LONDON.- Sprovieri presenting ‘La scultura lingua morta III’, the first solo show at the gallery by Italian artist Giorgio Andreotta Calò.

‘La scultura lingua morta III’ gravitates around sculpture, a discipline that the artist has been following for years, alongside site-specific and performative works. Sculpture is therefore the result of an entropic process of transformation that starts with a human, natural gesture, which extends in space and time and crystallises into an object; an object which represents through its form and material the last stage of the modification of matter.

In this way, the form of the Hourglass (Clessidra) provides a synthesis into an absolute form based on the corrosion of wood when left in water, subject to the constant vertical movement of the tide. The wood is copied and is then cast in bronze, a transformation into an incorruptible material which is almost capable of suspending time and revealing it to be static, unmoving. In the hourglass, two speculative and overlapping elements bring to mind the reflection of water that coincides with the artist's act of 'reflecting', or thinking, therefore moving from the formal dimension of the sculpture to the conceptual.

Hourglasses are instruments that measure time. In a similar way, the core sampling that has recently been carried out in the Venice lagoon (like a series of voyages across the geological stratification of his world) has become the formalisation of a temporal scan that the artist uses horizontally in space, eluding the verticality of geographical time in order to bring it to a linear and expanded dimension. The core sampling also has a practical aim, which is to find clay that can be used for ceramics. This over-consolidated and extremely compact clay, caranto (that draws its name from the Latin for stone - 'caris') is the hard ground on which the foundations of Venice rest – literally the backbone and the semantic column of the city.

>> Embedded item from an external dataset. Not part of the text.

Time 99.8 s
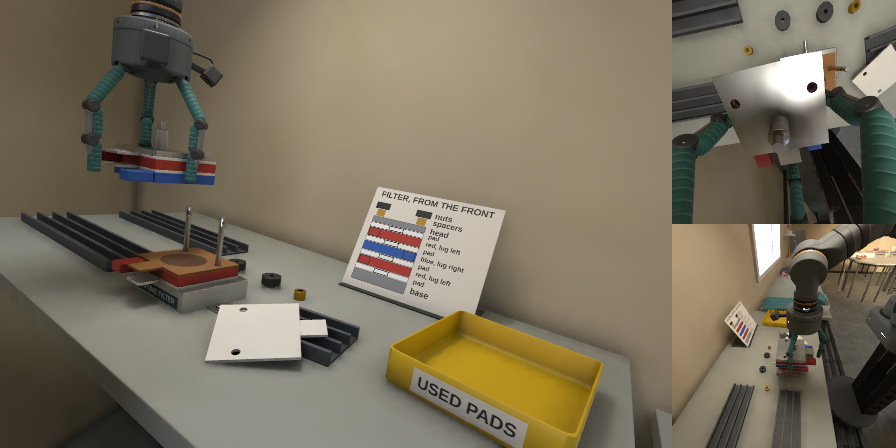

The core-samples are held in plastic or iron tubes in a way that brings seashells to mind - the seashells are both cases and molds. The molds used in the casting process act as the negative to obtain the positive, which is the wax model of the bronze sculpture.

Also acting as negatives are the sheets of photographic paper directly imprinted by the light. Once developed and fixed the paper fails to capture the light in a clear well-defined image, to such an extent that it evokes a dreamlike dimension of sleep and reflects the evanescence of nature - like bushes brushed by the wind.

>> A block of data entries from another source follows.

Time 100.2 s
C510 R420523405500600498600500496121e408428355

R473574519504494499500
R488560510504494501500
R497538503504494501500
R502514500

Two sculptures in wood and bronze, once again made from logs eroded by water, take on a vaguely biomorphic form, akin to that of Medusa. They bring us back to the myth through their similarity to severed heads, they are portraits that out of the blue become anthropomorphic.

Andreotta Calò’s research on caranto was developed as part of NUOVE/Residency, a residency programme based in Nove and Bassano del Grappa (Italy).

Born in Venice in 1979, Giorgio Andreotta Calò lives between Amsterdam and Venice. He studied at the Accademia di Belle Arti di Venezia (1999-2005) and continued his studies at the KunstHochSchule Berlin (2003-2004). From 2001 to 2003 and also in 2007 he was assistant to Ilya and Emilia Kabakov. He was artist in residence at the Rijksakademie Van Beeldende Kunsten, Amsterdam (2009-2011). Since 2003 Andreotta Calò has had solo exhibitions throughout Europe: Institut Culturel Italien de Paris (2014); SMART Project Space, Amsterdam (2012) and Galleria Civica, Trento, Italy (2009), among others. His work was presented at the 54th Venice Biennale (2011), curated by Bice Curiger. He won the Premio New York, promoted by the Italian Minister for Foreign Affairs (2014) and the Premio Italia for contemporary art, promoted by the MAXXI Museum in Rome (2012).